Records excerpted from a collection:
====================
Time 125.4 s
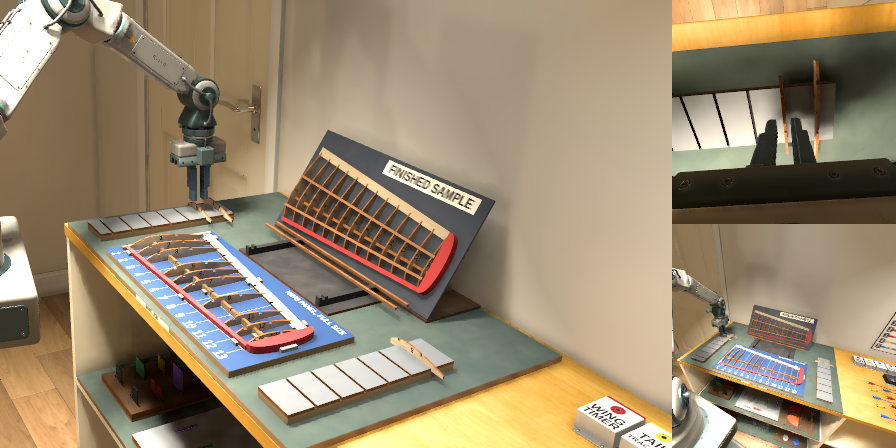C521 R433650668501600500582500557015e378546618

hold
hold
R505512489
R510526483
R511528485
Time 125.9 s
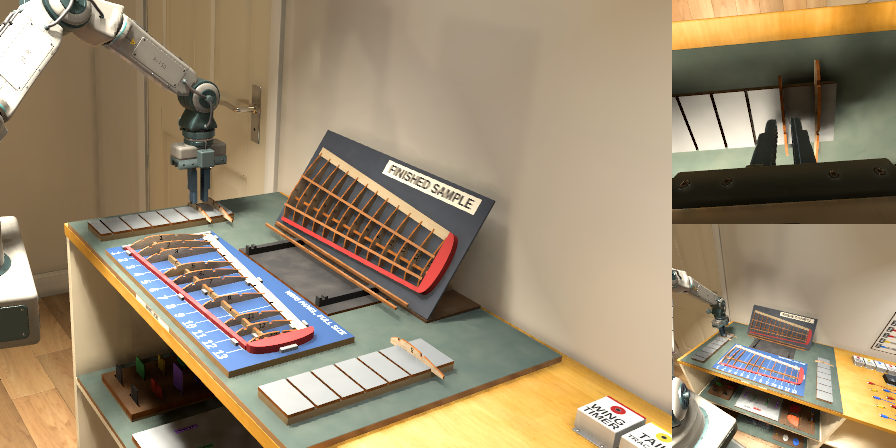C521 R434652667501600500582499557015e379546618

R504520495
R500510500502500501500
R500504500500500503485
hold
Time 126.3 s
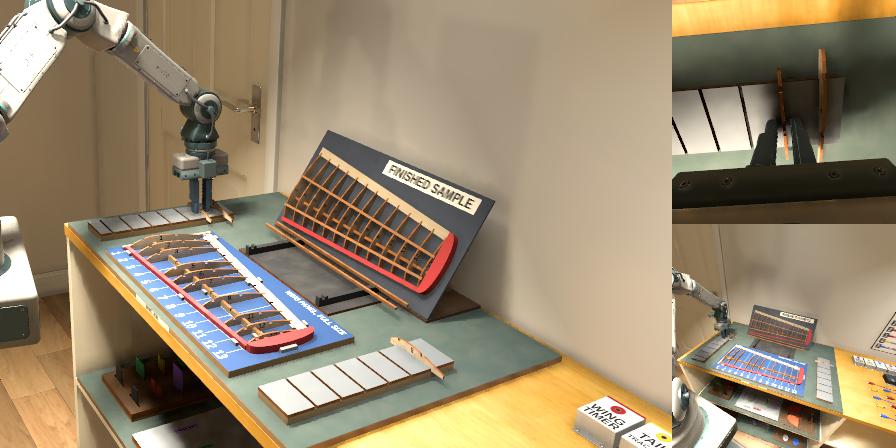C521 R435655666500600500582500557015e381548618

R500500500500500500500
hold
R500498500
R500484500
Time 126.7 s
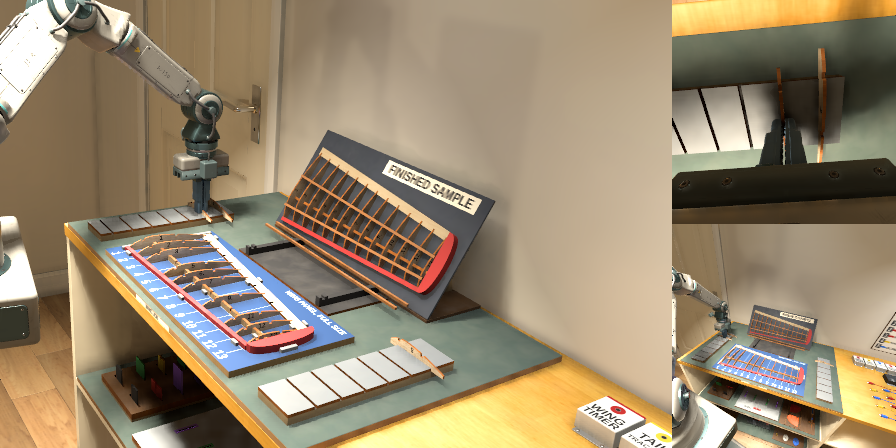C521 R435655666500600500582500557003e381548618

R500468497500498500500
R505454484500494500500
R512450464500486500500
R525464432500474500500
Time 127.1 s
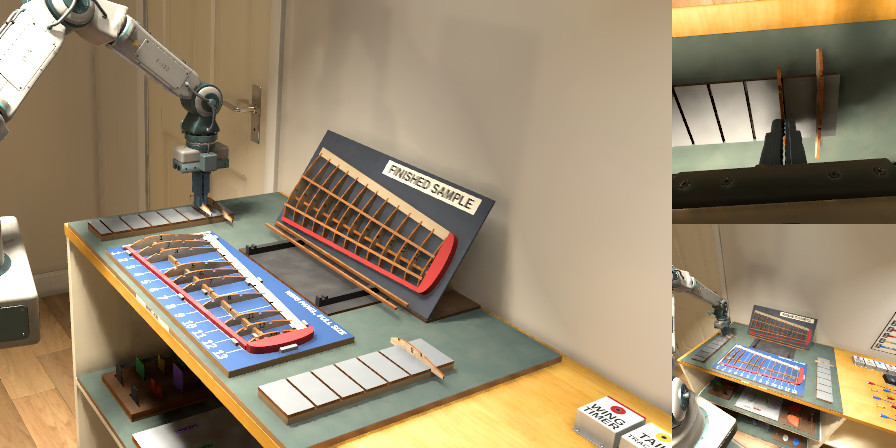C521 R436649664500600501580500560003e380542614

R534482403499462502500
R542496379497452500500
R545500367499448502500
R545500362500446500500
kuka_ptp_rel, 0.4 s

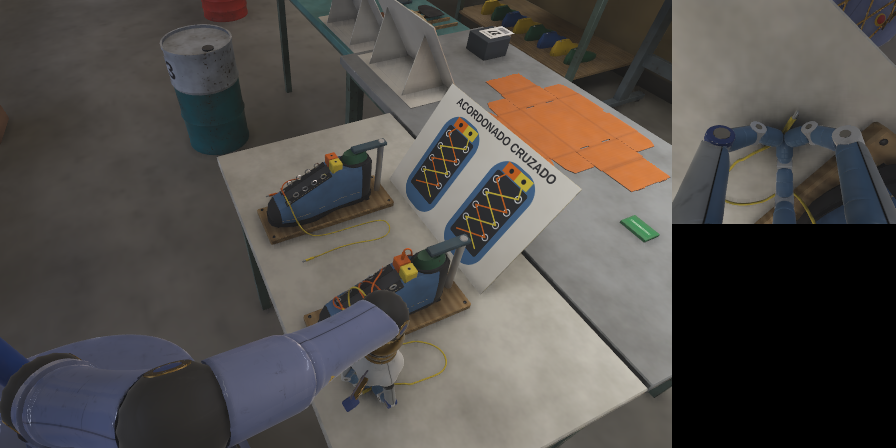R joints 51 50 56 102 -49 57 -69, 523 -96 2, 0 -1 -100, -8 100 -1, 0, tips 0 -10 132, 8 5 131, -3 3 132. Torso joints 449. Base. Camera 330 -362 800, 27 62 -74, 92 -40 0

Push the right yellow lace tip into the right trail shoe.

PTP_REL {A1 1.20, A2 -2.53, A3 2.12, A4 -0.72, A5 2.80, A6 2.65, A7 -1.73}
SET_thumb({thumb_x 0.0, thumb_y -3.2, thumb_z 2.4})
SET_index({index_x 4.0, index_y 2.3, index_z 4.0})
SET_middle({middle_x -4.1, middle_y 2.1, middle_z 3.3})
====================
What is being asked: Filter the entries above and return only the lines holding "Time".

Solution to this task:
Time 125.4 s
Time 125.9 s
Time 126.3 s
Time 126.7 s
Time 127.1 s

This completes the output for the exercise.